I woke this morning to the perfect hint of Fall, but I have yet to be convinced that we will see it. There was moderate fog around and I love the fog for its dampening of sounds from town and the sense of isolation it brings. The view above, straight into the garden and lacking the usual houses on the horizon, takes me back 10 years in an instant, to a time before those houses were built and it was just us and the sky to the south. Click on it and dive in with your soul. And the view below, at a slight eastern angle to the first, picks up the longhorn cattle grazing in the pasture and my neighbor's pond beyond. Serenity at its finest. Don't you feel calmed by the scene?
I checked on Friday, and through that day, we've had 42.18 official inches of rain in 2019, an increase over average rain of 14.76 inches, or in other terms, 54% more than the average annual rainfall through September 6th! Climate change or coincidence? Just for those following the fictions of Al "the Arctic will be ice free by 2014" Gore, the high and low temperatures here for September 6, 2019 were 94ºF and 68ºF respectively. The records for that date are a high of 106ºF set in 1913 and a low of 42ºF set in 1962. If climate change it must be, I think I'd prefer the extra rain and today's temperatures versus the high of 1913. In fact, even 1913 seems to be a weird record since the majority of the high temperature records in this area were established in the Dust-Bowl 30's.

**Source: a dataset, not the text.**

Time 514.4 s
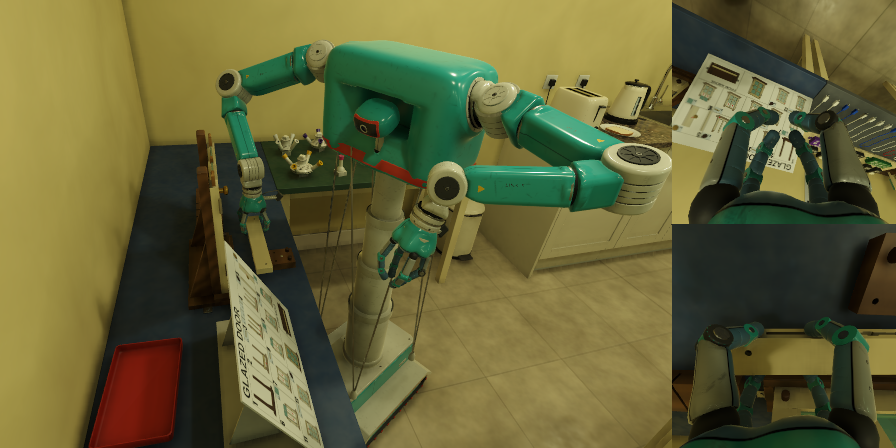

The strangest part of this year, to me, was that because of all the wet weather, my garden's fairy ring never materialized. I have an enormous fairy ring in my garden, which I've never written about but have intended to. In recent years, it has approached more than 50' in diameter, old and growing every year. Instead, I waited and waited and they almost never came. These two mushrooms above, the smaller posing for a close-up in the photo below, just popped up in the fairy ring yesterday and are the only two I've seen anywhere in the garden this year. Since the same official rainfall records note that we are -0.72" behind our annual average rain for September (making the earlier part of the year even more wet in comparison), is it that this fairy ring only dances in drought times? Inquiring minds would like to know.